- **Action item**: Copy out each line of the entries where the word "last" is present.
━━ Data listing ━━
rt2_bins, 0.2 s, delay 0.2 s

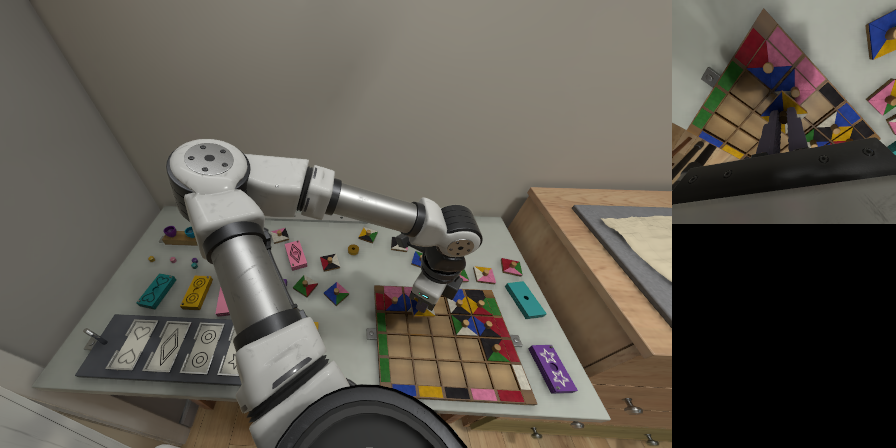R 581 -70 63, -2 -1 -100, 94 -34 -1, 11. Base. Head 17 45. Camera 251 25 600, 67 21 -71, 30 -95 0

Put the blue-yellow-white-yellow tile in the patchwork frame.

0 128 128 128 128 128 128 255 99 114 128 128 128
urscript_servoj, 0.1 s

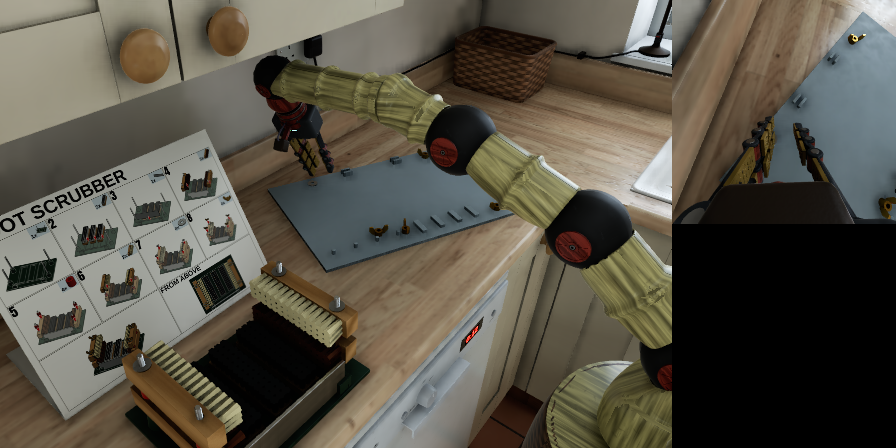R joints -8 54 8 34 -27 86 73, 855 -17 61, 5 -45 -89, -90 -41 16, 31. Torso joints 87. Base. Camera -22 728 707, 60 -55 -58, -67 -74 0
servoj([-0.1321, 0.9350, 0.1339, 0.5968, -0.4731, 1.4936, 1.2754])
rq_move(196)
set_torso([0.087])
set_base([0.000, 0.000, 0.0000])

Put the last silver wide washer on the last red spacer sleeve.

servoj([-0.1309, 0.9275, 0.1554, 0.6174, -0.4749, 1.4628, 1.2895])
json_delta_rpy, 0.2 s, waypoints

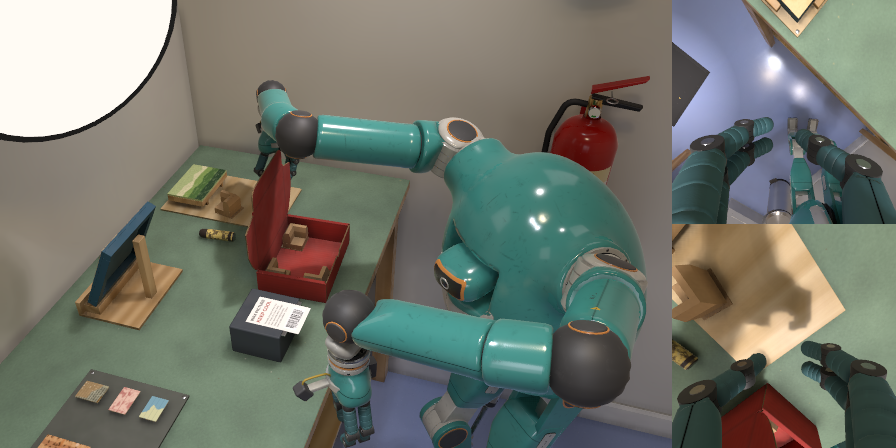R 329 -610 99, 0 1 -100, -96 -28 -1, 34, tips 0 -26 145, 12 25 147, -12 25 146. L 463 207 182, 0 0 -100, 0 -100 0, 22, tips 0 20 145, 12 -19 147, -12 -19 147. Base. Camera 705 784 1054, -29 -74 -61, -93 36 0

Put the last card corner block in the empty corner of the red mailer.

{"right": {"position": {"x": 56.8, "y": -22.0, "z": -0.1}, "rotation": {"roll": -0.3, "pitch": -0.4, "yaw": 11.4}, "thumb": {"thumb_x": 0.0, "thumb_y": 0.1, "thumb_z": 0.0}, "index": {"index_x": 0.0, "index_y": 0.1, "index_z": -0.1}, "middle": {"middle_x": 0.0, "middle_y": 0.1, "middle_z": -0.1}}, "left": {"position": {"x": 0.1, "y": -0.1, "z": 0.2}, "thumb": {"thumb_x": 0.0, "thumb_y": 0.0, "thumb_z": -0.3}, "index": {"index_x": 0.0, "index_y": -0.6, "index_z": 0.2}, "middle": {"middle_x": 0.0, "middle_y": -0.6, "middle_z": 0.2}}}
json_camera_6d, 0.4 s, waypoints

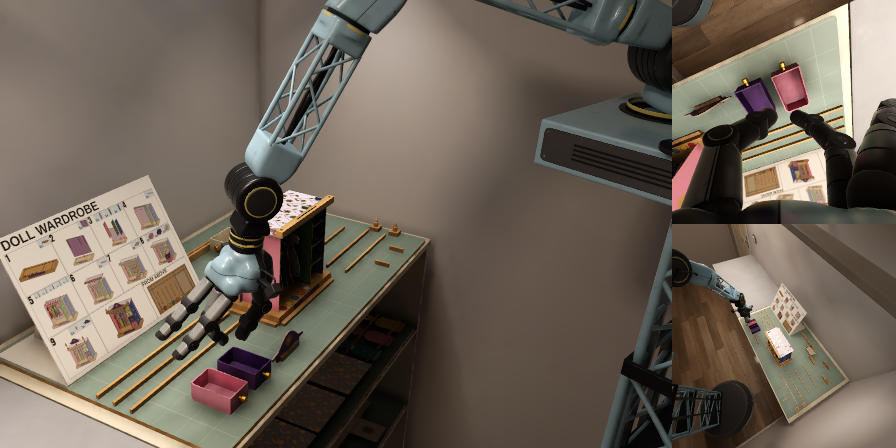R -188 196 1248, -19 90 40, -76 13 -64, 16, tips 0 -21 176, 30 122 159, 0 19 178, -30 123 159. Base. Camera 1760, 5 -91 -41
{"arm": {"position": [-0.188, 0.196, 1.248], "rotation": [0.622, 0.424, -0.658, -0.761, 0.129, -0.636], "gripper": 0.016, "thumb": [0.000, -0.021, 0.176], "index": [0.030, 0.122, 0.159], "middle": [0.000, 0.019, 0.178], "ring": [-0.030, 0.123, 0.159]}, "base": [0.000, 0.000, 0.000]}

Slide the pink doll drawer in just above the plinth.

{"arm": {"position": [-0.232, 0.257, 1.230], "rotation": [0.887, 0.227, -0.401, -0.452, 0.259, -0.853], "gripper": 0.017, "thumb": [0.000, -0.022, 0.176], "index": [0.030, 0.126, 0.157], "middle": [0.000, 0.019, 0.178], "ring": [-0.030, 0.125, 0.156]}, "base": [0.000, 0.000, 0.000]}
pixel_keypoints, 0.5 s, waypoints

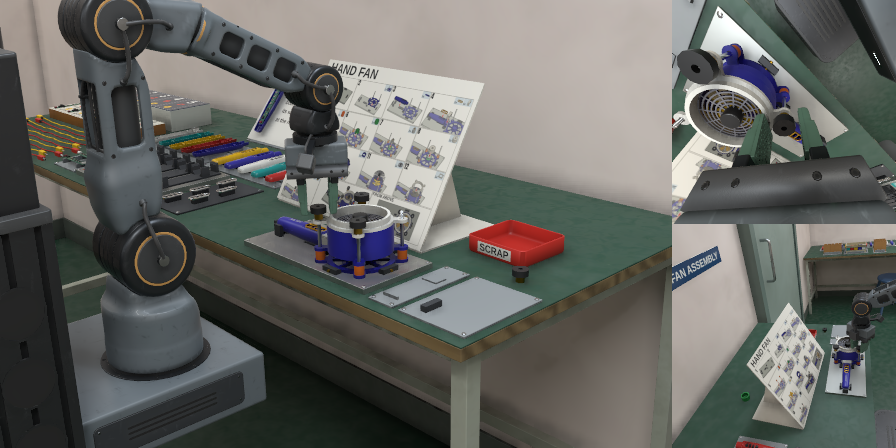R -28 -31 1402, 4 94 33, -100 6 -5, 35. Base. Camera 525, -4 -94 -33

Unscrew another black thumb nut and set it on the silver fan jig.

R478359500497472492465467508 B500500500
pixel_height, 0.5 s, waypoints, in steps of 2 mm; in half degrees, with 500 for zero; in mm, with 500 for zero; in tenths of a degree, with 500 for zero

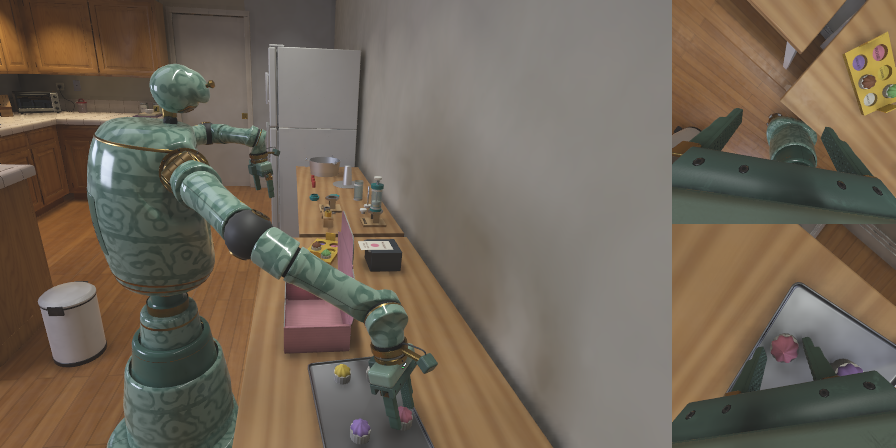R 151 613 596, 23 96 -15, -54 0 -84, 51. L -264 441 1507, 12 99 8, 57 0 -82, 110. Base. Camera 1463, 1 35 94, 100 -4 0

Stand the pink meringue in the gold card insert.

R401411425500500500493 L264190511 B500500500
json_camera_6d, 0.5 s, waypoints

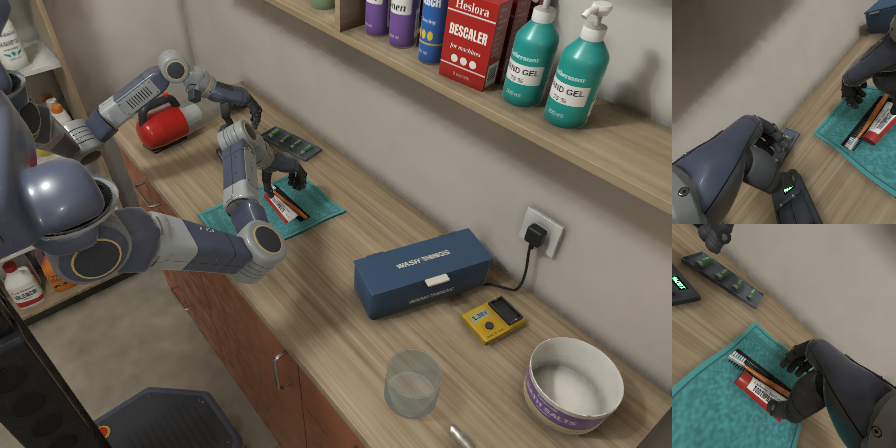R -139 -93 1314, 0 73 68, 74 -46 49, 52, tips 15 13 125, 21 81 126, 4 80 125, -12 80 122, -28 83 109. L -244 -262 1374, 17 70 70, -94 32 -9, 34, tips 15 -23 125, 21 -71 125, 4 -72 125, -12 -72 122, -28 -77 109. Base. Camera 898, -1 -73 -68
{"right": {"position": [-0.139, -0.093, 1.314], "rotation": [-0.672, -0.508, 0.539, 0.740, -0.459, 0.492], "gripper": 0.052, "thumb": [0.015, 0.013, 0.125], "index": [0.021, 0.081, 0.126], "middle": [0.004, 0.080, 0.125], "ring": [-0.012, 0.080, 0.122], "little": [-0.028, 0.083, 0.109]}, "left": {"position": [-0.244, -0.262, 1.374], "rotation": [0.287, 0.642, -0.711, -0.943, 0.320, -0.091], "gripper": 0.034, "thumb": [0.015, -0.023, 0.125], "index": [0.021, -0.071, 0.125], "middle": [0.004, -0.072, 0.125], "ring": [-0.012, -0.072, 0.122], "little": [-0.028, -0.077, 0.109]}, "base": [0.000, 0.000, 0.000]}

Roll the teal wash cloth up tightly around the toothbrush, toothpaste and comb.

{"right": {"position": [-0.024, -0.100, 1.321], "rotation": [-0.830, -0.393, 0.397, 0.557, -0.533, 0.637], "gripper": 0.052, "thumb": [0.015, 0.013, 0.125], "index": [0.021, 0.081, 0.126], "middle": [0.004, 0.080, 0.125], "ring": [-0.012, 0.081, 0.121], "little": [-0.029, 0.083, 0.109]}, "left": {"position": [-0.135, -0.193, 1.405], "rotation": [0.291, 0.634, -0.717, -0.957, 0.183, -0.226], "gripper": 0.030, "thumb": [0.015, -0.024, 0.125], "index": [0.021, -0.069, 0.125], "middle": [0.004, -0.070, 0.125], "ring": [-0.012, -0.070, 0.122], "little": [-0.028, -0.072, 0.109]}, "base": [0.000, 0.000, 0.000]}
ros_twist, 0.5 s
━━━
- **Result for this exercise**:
Put the last silver wide washer on the last red spacer sleeve.
Put the last card corner block in the empty corner of the red mailer.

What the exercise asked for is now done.